Cues that build emotional safety:

  • Validating feelings

  • Empathising with emotional shares

  • Listening without judgement

  • Listening with open-mindedness and acceptance

  • Focusing on trying to understand, whether you agree or not

  • Offering someone opportunities to show you something different, knowing that they are learning new skills

  • Turning towards the person when they are speaking

  • Making eye contact with someone when they share their feelings with you

  • Making soft and welcoming facial expressions to show that you are engaged

  • Slowing down your pace of speech

  • Softening your tone of voice

  • Making “we” statements

  • Exploring future hopes and goals for the connection

  • Offering reassuring statements about working together on the relationship

  • Acknowledging vulnerability is not easy

  • Expressing gratitude for someone trusting you

  • Following through on what you say you will do

  • Behaving consistently

In short, the nervous system not only helps us survive, but it also allows us to experience intimacy and connection with one another.  Further, neurological systems facilitate freedom, creativity, and compassion- all of which contribute to deeper, more meaningful relationships.  Therefore, the more we understand how our nervous system operates, the more we can work with it to cultivate a lasting and safe connections. 

 

How to Utilize Emotional Safety to Find the Right Therapist

Understanding emotional safety can also help guide the process of finding a therapist. While credentials, modalities, and specialties are important, research consistently shows that the therapeutic relationship itself is one of the strongest predictors of healing and positive outcomes (Norcross & Wampold, 2019). In many ways, therapy works not only through insight or intervention, but through the experience of feeling emotionally safe with another person.

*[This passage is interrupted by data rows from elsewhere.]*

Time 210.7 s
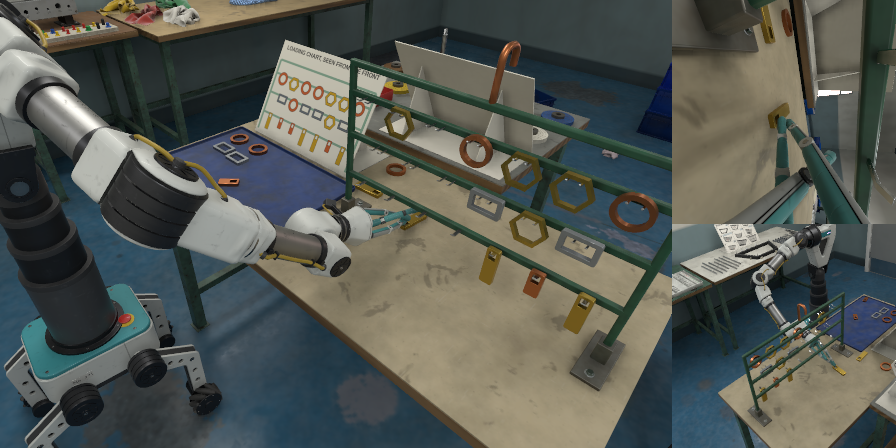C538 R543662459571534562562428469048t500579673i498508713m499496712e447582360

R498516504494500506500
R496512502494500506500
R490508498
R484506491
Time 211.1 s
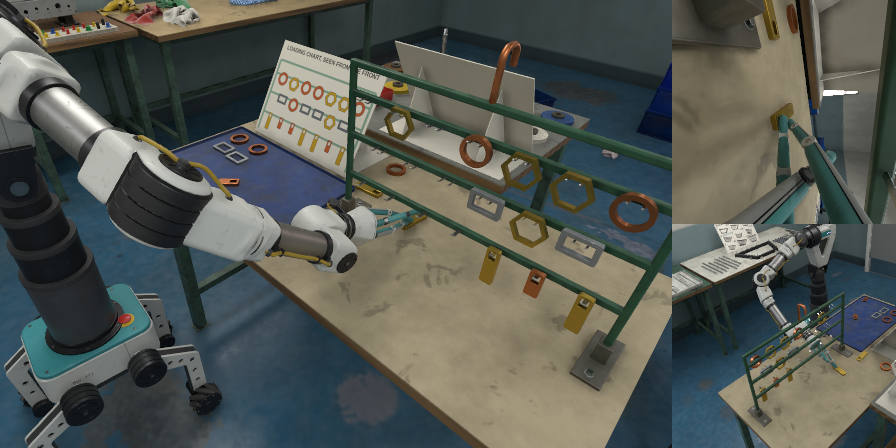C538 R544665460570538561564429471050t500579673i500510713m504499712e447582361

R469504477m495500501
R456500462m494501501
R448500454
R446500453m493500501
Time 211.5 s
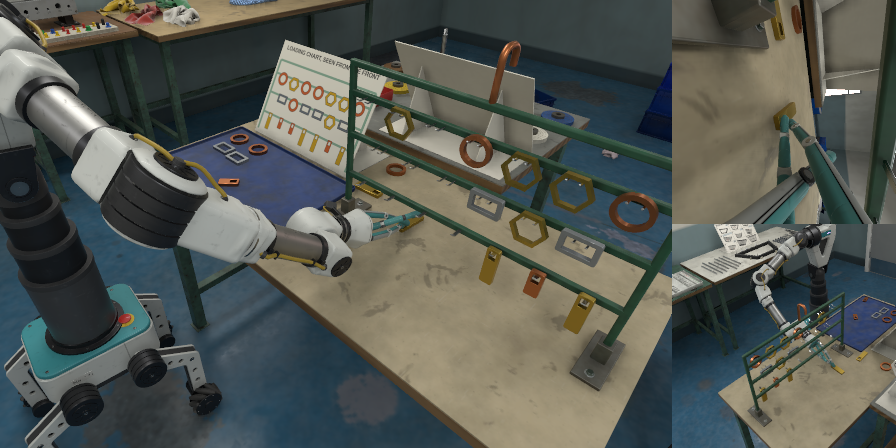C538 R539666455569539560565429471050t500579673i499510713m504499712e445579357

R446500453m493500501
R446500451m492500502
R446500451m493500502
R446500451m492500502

When meeting with a therapist, it may be helpful to pay attention to your nervous system and felt sense within the relationship. You might ask yourself:

  • Do I feel seen? Do I feel like I need to mask or perform?

  • Do I feel comfortable or at ease? How is my body postured - open or closed?

  • Do I feel accepted? Can I envision honest conversations here?

  • Is the therapist’s presence calming or activating?

  • Does something in my body soften or harden in this space?

Of course, trust and rapport develop gradually over time. Feeling nervous or uncertain in the beginning is natural and expected. Yet understanding emotional safety can help us recognize that therapy is not simply about finding the “right technique,” but about finding a relationship in which the nervous system feels safe enough to explore and in turn, heal. As Louis Cozolino (2014) writes, “A secure therapeutic relationship provides the safety necessary for exploration, vulnerability, and change.”

 

Boeder, E. (2017, August 4). Emotional safety is necessary for emotional connection. The Gottman Institute.https://www.gottman.com/blog/emotional-safety-is-necessary-for-emotional-connection/

Brenner, H., & Letich, L. (2023, January 16). Emotional safety: What it is and why it’s important. Psychology Today.https://www.psychologytoday.com/us/blog/the-art-of-feeling/202301/emotional-safety-what-it-is-and-why-its-important

Cozolino, L. (2014). The Neuroscience of Human Relationships. Norton.

Dana, D. (2018). The Polyvagal Theory in Therapy: Engaging the Rhythm of Regulation. Norton.

Norcross, J. C., & Wampold, B. E. (2019). Relationships and responsiveness in the psychological treatment of trauma: The Transtheoretical Model perspective. Psychotherapy, 56(3), 319–329.

Polyvagal Institute. (n.d.). What is Polyvagal Theory?https://www.polyvagalinstitute.org/whatispolyvagaltheory

Porges, S. W. (2004). Neuroception: A subconscious system for detecting threats and safety. Zero to Three, 24(5), 19–24.

Porges, S. W. (2021). Polyvagal Safety: Attachment, Communication, Self-Regulation. Norton.

Siegel, D. J. (2010). The Mindful Therapist. Norton.